In the event of the termination of the employment of a Participant by the Bank or by an Affiliate of the Bank without Cause during the term of an Option (unless the Participant otherwise remains, or at approximately the same time becomes, an employee of the Bank or an Affiliate of the Bank), all otherwise Exercisable Options held by the Participant on the date of termination of employment may be exercised by him within 90 days of the date of such termination of employment or such cessation, as applicable, without extension by or consideration of any period of reasonable notice of termination of employment under contract, common law, civil law, or Bank policy, even if it is determined that such notice was required for the lawful termination of employment, after which date such Options shall be cancelled and terminated. Any other Options held by a Participant on the date of any such termination of employment without Cause shall be immediately cancelled and terminated.

 

3.8

For the purposes of this Plan, the CEO shall conclusively determine whether or not a Participant (other than the CEO) has retired, is subject to a Permanent Disability or has terminated employment, has been terminated for Cause or without Cause, and the effective date of such event. With respect to the CEO, any such determination shall be made by the Board. Any such determination may be made by the Board or the CEO, as applicable, in accordance with any requirements of applicable employment standards legislation, as amended or replaced, and without extension by or consideration of any period of reasonable notice of termination of employment under contract, common law, civil law, or any policy or practice of the Bank or its Affiliates, even if it is determined that such notice was required for the lawful termination of employment, provided that in no case shall the effective date be earlier than the Participant’s last day of active employment with the Bank or its Affiliates.

 

3.9      (a)

By accepting an Award under this Plan, and irrespective of whether or not an Award is subsequently forfeited, cancelled or settled in accordance with its terms the Participant acknowledges and agrees that the covenants and conditions set forth in this section are reasonable and necessary to protect the interests of the Bank and its Affiliates (including the goodwill of the Business) due to sensitive nature of the Participant’s position, including the Participant’s access to Confidential Information, and the Bank and/or its Affiliates will suffer irreparable harm if they are violated.

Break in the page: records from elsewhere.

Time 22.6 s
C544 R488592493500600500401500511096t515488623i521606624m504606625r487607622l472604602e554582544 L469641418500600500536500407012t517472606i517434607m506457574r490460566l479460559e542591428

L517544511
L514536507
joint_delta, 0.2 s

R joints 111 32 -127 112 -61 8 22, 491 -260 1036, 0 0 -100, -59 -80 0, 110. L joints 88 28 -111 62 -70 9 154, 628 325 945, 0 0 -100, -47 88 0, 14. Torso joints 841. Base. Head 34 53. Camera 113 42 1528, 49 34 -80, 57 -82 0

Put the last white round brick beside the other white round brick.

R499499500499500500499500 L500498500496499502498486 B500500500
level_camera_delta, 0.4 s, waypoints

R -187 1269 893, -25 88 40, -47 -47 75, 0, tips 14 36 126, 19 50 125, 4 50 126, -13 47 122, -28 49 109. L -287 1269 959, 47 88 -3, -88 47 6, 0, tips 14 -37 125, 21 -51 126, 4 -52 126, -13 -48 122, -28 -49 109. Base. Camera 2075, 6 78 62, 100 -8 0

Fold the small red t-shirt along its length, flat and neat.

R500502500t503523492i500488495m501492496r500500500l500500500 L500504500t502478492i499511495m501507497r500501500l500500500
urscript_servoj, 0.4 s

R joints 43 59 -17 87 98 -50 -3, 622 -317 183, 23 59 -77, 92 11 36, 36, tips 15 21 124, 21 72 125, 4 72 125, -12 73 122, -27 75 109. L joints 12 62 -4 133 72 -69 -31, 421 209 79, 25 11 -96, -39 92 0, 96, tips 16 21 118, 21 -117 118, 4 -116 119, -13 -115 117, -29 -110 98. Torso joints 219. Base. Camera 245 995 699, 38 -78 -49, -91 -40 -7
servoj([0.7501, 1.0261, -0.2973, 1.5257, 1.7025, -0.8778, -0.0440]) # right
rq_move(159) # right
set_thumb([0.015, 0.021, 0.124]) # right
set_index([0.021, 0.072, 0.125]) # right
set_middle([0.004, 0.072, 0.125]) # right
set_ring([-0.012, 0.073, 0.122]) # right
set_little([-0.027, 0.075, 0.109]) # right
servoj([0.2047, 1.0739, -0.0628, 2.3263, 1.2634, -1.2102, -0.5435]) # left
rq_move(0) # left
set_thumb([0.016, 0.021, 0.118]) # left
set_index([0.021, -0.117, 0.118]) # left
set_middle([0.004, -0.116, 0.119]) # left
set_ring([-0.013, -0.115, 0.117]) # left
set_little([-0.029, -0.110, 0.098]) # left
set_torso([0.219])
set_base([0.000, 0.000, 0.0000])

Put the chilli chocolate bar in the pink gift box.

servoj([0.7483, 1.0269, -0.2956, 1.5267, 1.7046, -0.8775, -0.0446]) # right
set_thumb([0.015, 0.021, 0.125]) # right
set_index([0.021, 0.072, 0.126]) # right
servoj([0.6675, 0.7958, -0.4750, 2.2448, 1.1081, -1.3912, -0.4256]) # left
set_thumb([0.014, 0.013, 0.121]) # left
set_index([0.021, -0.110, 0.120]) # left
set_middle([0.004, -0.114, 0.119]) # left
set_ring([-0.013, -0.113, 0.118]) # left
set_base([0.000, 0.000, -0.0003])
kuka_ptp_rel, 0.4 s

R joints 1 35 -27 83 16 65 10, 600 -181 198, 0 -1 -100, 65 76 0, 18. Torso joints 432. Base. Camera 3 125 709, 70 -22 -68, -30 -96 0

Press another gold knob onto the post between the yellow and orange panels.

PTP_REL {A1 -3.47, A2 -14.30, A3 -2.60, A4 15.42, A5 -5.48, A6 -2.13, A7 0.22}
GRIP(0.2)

By accepting an Award under this Plan, the Participant also irrevocably waives all rights, remedies or defenses to the strict enforceability of such covenants and conditions.

 

  (b)

In the event that a current or former Participant fails to meet the conditions set forth in this section 3.9, such Participant’s unexercised Options shall be immediately cancelled and terminated, and such Participant shall cease to be entitled to anything further under the Plan.

 

  (c)

Without limiting the remedies available to the Bank or its Affiliates under applicable law for any violation of the covenants contained in this Section 3.9, it is a condition to the receipt of any Common Share or payment in respect of a grant of Options that (i) the Participant comply with subsections (d), (e), (f) and (g) below while employed and if the Participant retires from the Bank or its Affiliate, becomes subject to Permanent Disability or is terminated without Cause (other than pursuant to a divestiture as contemplated in section 3.11 hereof), (ii) the Participant comply with subsections (e), (f) and (g) below while employed and if the Participant is terminated as contemplated in Section 3.6 and (iii) the Participant complies with subsection (g) below in the event the Participant’s employment is terminated as a result of a divestiture as contemplated in Section 3.11 hereof, subject to any terms and conditions set by the Human Resources Committee.

 

  (d)

The Participant shall not during the Restricted Period, on the Participant’s own behalf or on behalf of any Person (other than the Bank and its Affiliates), whether directly or indirectly, in the same or a similar capacity in which the Participant worked in the Business (or any other capacity if the Participant’s knowledge of Confidential Information could provide the Person with a competitive advantage), carry on, be involved or engaged in, provide any services in relation to or have any interest in any activity in all or part of the Territory which competes with the Business. This restriction shall not apply to a passive investment of up to five percent (5%) of the outstanding securities of an entity which are listed on a recognized stock exchange.

 

  (e)

The Participant shall not, during the Restricted Period, on the Participant’s own behalf or on behalf of any Person, whether directly or indirectly, in all or part of the Territory:

 

  (i)

solicit for employment, or offer employment to any Person or Persons who are employed by the Bank or its Affiliates in the same business unit, division or function in which the Participant worked for the Bank and/or any of its Affiliates at any time during the 12 months preceding the effective date of termination;

 

  (ii)

solicit, contact, accept business with, enter into a commercial arrangement with any Customer or Supplier for any purpose which competes, in whole or in part, with the Business, or attempt to do so, or persuade or attempt to persuade any Customer or Supplier to discontinue or adversely alter the Customer’s or Supplier’s relationship with the Bank or its Affiliates; or

 

  (iii)

take advantage of or derive a benefit or otherwise profit from any business opportunities that the Participant became aware of in the course of employment with the Bank or its Affiliates even if the Bank or its Affiliates do not take advantage of or exploit such opportunities.

 

  (f)

The Participant shall not, at any time, on the Participant’s own behalf or on behalf of any Person, whether directly or indirectly, use, disclose or otherwise distribute any Confidential Information, except as required by law.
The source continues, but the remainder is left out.